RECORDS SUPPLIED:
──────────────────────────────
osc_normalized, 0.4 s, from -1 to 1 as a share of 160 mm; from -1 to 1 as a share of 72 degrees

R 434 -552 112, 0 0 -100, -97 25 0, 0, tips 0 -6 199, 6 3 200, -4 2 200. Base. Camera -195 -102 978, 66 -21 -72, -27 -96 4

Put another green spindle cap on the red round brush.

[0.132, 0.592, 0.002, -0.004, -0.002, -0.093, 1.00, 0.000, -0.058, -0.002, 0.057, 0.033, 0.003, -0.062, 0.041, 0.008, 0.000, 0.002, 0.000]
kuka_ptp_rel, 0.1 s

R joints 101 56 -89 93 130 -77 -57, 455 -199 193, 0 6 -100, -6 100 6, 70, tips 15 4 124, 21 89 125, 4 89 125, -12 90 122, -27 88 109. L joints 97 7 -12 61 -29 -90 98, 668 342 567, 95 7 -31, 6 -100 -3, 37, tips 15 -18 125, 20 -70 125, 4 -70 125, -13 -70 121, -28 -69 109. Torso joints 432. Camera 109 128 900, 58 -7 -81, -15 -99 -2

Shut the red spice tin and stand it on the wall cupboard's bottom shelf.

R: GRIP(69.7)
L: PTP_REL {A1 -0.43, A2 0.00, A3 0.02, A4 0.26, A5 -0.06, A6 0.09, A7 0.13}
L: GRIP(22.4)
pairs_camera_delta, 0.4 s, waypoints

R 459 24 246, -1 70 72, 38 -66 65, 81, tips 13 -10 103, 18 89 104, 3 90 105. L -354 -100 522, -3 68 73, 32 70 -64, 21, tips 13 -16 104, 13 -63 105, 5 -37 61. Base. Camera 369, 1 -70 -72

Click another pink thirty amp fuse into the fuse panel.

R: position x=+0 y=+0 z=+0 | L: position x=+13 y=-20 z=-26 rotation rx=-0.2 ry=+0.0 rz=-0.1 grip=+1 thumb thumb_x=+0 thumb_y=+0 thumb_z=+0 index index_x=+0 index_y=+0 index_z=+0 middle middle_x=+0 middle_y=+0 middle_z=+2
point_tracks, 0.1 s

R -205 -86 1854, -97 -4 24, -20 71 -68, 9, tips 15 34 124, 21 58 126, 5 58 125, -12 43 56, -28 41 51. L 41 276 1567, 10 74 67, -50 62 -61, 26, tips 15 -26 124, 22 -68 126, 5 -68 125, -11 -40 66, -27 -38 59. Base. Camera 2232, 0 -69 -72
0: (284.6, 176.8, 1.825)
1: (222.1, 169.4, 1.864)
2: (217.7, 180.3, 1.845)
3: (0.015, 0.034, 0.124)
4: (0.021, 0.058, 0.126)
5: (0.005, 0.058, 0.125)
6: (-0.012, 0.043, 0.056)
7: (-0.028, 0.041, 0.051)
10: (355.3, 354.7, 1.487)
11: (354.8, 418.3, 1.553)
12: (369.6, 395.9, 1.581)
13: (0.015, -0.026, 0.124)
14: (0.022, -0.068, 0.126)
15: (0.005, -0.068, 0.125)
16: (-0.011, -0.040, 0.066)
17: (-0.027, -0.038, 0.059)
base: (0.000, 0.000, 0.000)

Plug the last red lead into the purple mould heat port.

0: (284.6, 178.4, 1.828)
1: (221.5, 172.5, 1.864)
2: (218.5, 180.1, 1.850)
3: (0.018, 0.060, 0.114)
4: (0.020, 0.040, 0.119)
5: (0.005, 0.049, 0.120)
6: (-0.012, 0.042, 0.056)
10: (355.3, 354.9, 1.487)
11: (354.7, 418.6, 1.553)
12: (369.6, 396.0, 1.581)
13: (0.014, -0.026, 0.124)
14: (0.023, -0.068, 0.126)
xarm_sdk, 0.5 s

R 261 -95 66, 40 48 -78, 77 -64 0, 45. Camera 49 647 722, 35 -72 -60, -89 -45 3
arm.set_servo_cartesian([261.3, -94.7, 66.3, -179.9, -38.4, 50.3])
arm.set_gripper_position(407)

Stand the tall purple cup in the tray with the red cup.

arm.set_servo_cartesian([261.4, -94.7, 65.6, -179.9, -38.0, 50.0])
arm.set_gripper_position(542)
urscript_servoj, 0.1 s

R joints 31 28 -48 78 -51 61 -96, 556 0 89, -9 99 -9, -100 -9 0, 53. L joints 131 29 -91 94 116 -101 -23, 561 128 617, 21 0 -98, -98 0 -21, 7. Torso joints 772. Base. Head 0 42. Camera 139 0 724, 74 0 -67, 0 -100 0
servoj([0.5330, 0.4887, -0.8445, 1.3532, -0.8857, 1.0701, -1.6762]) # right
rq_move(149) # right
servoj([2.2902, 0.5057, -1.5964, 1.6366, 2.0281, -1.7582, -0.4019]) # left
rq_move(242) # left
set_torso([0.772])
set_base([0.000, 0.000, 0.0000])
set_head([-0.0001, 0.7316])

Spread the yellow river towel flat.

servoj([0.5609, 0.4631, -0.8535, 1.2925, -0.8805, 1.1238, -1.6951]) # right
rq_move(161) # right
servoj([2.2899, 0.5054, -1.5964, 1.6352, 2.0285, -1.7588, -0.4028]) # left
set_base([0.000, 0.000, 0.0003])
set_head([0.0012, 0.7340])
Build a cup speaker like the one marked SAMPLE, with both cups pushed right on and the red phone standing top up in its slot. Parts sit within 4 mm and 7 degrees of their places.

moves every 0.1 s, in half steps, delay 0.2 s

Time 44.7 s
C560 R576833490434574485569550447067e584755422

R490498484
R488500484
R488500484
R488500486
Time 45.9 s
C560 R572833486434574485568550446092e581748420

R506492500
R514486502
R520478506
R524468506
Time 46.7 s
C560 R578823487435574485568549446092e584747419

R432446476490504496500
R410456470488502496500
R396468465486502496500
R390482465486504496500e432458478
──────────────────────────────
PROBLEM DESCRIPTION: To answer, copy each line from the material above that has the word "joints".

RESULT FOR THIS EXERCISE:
R joints 101 56 -89 93 130 -77 -57, 455 -199 193, 0 6 -100, -6 100 6, 70, tips 15 4 124, 21 89 125, 4 89 125, -12 90 122, -27 88 109. L joints 97 7 -12 61 -29 -90 98, 668 342 567, 95 7 -31, 6 -100 -3, 37, tips 15 -18 125, 20 -70 125, 4 -70 125, -13 -70 121, -28 -69 109. Torso joints 432. Camera 109 128 900, 58 -7 -81, -15 -99 -2
R joints 31 28 -48 78 -51 61 -96, 556 0 89, -9 99 -9, -100 -9 0, 53. L joints 131 29 -91 94 116 -101 -23, 561 128 617, 21 0 -98, -98 0 -21, 7. Torso joints 772. Base. Head 0 42. Camera 139 0 724, 74 0 -67, 0 -100 0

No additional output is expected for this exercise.